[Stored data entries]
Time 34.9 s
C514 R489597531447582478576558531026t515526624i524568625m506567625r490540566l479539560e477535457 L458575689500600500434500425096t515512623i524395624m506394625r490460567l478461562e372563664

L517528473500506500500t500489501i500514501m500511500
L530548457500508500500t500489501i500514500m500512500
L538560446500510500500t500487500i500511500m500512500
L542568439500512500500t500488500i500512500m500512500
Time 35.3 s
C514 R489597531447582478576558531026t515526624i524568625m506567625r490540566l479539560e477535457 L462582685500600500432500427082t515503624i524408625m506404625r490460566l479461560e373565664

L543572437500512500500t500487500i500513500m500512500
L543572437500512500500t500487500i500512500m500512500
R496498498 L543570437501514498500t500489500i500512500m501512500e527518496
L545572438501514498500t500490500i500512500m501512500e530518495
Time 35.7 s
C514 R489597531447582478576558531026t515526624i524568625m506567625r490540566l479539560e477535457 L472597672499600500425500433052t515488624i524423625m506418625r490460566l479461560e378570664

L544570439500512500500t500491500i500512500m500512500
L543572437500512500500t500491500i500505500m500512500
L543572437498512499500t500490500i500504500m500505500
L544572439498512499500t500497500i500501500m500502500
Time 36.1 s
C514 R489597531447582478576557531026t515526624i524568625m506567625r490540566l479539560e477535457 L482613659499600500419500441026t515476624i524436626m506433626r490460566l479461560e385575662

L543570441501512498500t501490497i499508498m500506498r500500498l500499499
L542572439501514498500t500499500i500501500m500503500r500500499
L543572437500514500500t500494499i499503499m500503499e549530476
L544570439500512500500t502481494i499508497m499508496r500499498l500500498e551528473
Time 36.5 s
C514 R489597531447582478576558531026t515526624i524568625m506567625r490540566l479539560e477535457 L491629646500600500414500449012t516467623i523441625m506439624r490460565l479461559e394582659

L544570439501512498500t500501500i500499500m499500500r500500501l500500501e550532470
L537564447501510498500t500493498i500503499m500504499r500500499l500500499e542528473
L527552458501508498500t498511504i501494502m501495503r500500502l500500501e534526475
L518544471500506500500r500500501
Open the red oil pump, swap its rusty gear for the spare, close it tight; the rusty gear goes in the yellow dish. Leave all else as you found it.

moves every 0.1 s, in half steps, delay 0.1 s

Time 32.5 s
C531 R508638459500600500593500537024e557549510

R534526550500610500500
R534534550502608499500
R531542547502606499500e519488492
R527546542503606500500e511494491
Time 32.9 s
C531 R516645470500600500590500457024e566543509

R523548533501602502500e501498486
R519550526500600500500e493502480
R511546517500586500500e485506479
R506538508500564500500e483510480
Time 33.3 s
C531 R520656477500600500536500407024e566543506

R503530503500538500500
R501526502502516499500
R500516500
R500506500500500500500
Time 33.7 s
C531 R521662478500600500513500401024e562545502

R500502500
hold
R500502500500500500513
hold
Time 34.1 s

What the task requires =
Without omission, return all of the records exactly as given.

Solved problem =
Time 34.9 s
C514 R489597531447582478576558531026t515526624i524568625m506567625r490540566l479539560e477535457 L458575689500600500434500425096t515512623i524395624m506394625r490460567l478461562e372563664

L517528473500506500500t500489501i500514501m500511500
L530548457500508500500t500489501i500514500m500512500
L538560446500510500500t500487500i500511500m500512500
L542568439500512500500t500488500i500512500m500512500
Time 35.3 s
C514 R489597531447582478576558531026t515526624i524568625m506567625r490540566l479539560e477535457 L462582685500600500432500427082t515503624i524408625m506404625r490460566l479461560e373565664

L543572437500512500500t500487500i500513500m500512500
L543572437500512500500t500487500i500512500m500512500
R496498498 L543570437501514498500t500489500i500512500m501512500e527518496
L545572438501514498500t500490500i500512500m501512500e530518495
Time 35.7 s
C514 R489597531447582478576558531026t515526624i524568625m506567625r490540566l479539560e477535457 L472597672499600500425500433052t515488624i524423625m506418625r490460566l479461560e378570664

L544570439500512500500t500491500i500512500m500512500
L543572437500512500500t500491500i500505500m500512500
L543572437498512499500t500490500i500504500m500505500
L544572439498512499500t500497500i500501500m500502500
Time 36.1 s
C514 R489597531447582478576557531026t515526624i524568625m506567625r490540566l479539560e477535457 L482613659499600500419500441026t515476624i524436626m506433626r490460566l479461560e385575662

L543570441501512498500t501490497i499508498m500506498r500500498l500499499
L542572439501514498500t500499500i500501500m500503500r500500499
L543572437500514500500t500494499i499503499m500503499e549530476
L544570439500512500500t502481494i499508497m499508496r500499498l500500498e551528473
Time 36.5 s
C514 R489597531447582478576558531026t515526624i524568625m506567625r490540566l479539560e477535457 L491629646500600500414500449012t516467623i523441625m506439624r490460565l479461559e394582659

L544570439501512498500t500501500i500499500m499500500r500500501l500500501e550532470
L537564447501510498500t500493498i500503499m500504499r500500499l500500499e542528473
L527552458501508498500t498511504i501494502m501495503r500500502l500500501e534526475
L518544471500506500500r500500501
Open the red oil pump, swap its rusty gear for the spare, close it tight; the rusty gear goes in the yellow dish. Leave all else as you found it.

moves every 0.1 s, in half steps, delay 0.1 s

Time 32.5 s
C531 R508638459500600500593500537024e557549510

R534526550500610500500
R534534550502608499500
R531542547502606499500e519488492
R527546542503606500500e511494491
Time 32.9 s
C531 R516645470500600500590500457024e566543509

R523548533501602502500e501498486
R519550526500600500500e493502480
R511546517500586500500e485506479
R506538508500564500500e483510480
Time 33.3 s
C531 R520656477500600500536500407024e566543506

R503530503500538500500
R501526502502516499500
R500516500
R500506500500500500500
Time 33.7 s
C531 R521662478500600500513500401024e562545502

R500502500
hold
R500502500500500500513
hold
Time 34.1 s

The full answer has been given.